Well, after realizing the limitations of shared hosting for Drupal development, I decided to go with the big boys and use a dedicated server or VPS solution, at least for development. So I can make a multisite install for the docs and I can make subdomains for each development site.

So after perusing various options, I decided for linode. After checking out the various plans, I decided on the Linode 300, and got 50% more disk space by paying for a year.

The good news for non-Drupal users, is that the VPS how-to can easily be applied to other CMS applications.  Check out the complete story.

Yesterday, I upgraded the PHP version on my server from 5.2.4 to 5.2.5. PHP 5.2.5 brings improved "stability of the PHP 5.2.x branch with over 60 bug fixes, several of which are security related". I also reintroduced eAccelerator back onto the server. I stopped using eAccelerator last spring, not so much because I had any real issues with it, but because I spent the summer months hosting my sites on the cheap.

This time, when I compiled the new version of PHP 5.2 onto my server, I also made the decision to not load the latest version of PHP 4. Although most of the Web applications I run on the server are PHP 5 compatible, I've always made sure I also had access to a version of PHP 4. The time has finally come though where I really don't have a need or desire to host a content management system that is only PHP 4 compatible.

A nice reminder from Donncha...

Daylight Saving Time (DST) kicked in this morning in Ireland, the UK and many other parts of the world when the clocks went back 1 hour.

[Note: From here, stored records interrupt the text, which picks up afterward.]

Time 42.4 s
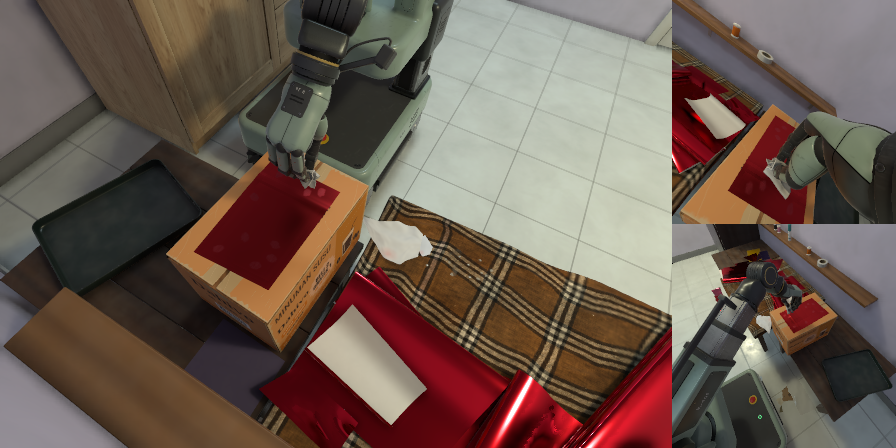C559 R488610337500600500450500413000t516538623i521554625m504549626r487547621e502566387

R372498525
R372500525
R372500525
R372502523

The US is next week from what I remember. If your server is using UTC time, check Options->General, the “Times in the weblog should differ by” textbox in your blog and adjust accordingly!

Complete Story

Last weekend, both Linux Today and Linux.com provided links and excerpts to an article I posted here at CMS Report.  You can see some of the stats on my newly quantified site at quantcast.com.  While those managing large sites shouldn't be too impressed with those numbers, I'm personally pleased with the current level of traffic this little 'ol site of mine is seeing.  I'm not only "Wowed" with the number of people visiting my site to read the posts, but I'm also grateful for the opportunity to learn from those of you that leave some quality comments for all to consider.

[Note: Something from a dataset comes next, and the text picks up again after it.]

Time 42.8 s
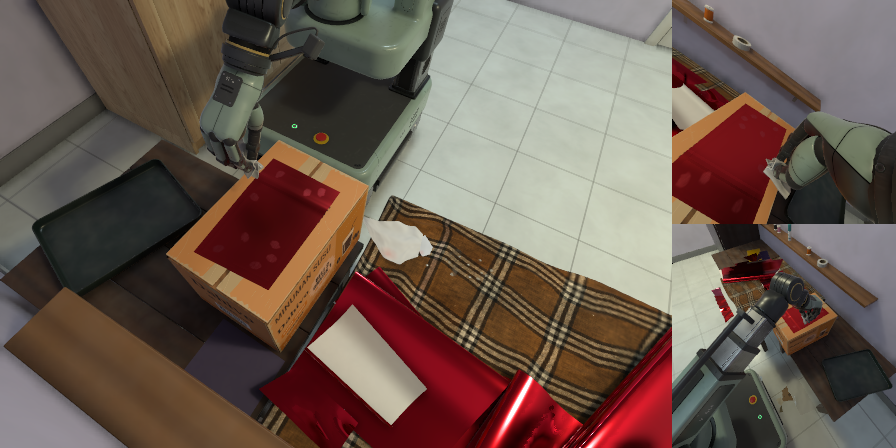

More importantly, this past weekend's traffic bump was the first real test I had for CMSReport.com since it's been hosted on the new VPS.  I've done very little tweaking of the VPS, so I'm looking forward to seeing how much I'll be able to improve the server's performance once I find some free time.  Either way, it is very doubtful that CMSReport.com would have stayed up under the previous shared hosting plan.  The VPS gives me a lot of room for growth...oh yea!